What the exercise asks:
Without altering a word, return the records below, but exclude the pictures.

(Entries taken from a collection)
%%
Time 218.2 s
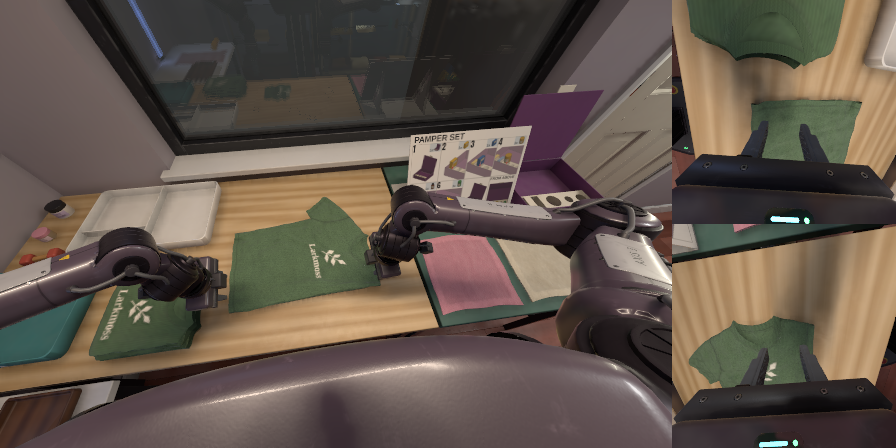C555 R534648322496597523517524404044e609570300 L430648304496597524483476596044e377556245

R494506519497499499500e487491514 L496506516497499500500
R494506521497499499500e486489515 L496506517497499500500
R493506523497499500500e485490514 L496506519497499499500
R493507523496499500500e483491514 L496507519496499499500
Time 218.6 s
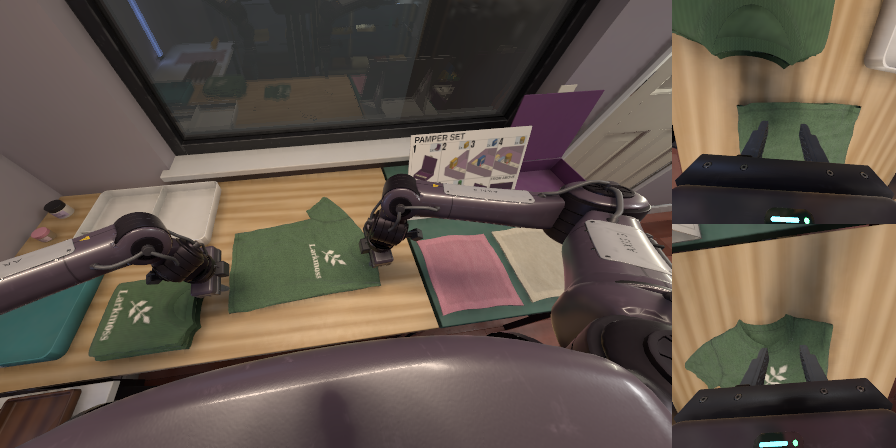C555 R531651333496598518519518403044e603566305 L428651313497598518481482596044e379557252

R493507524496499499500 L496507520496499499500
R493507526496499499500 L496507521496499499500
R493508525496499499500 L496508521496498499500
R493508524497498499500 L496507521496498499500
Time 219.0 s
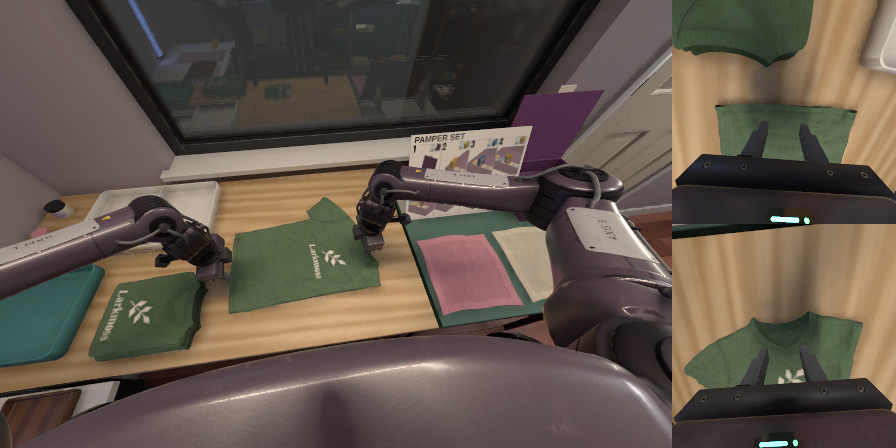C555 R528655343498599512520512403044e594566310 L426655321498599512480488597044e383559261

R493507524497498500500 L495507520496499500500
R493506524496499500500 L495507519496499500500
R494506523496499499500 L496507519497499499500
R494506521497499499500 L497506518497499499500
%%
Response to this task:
Time 218.2 s
C555 R534648322496597523517524404044e609570300 L430648304496597524483476596044e377556245

R494506519497499499500e487491514 L496506516497499500500
R494506521497499499500e486489515 L496506517497499500500
R493506523497499500500e485490514 L496506519497499499500
R493507523496499500500e483491514 L496507519496499499500
Time 218.6 s
C555 R531651333496598518519518403044e603566305 L428651313497598518481482596044e379557252

R493507524496499499500 L496507520496499499500
R493507526496499499500 L496507521496499499500
R493508525496499499500 L496508521496498499500
R493508524497498499500 L496507521496498499500
Time 219.0 s
C555 R528655343498599512520512403044e594566310 L426655321498599512480488597044e383559261

R493507524497498500500 L495507520496499500500
R493506524496499500500 L495507519496499500500
R494506523496499499500 L496507519497499499500
R494506521497499499500 L497506518497499499500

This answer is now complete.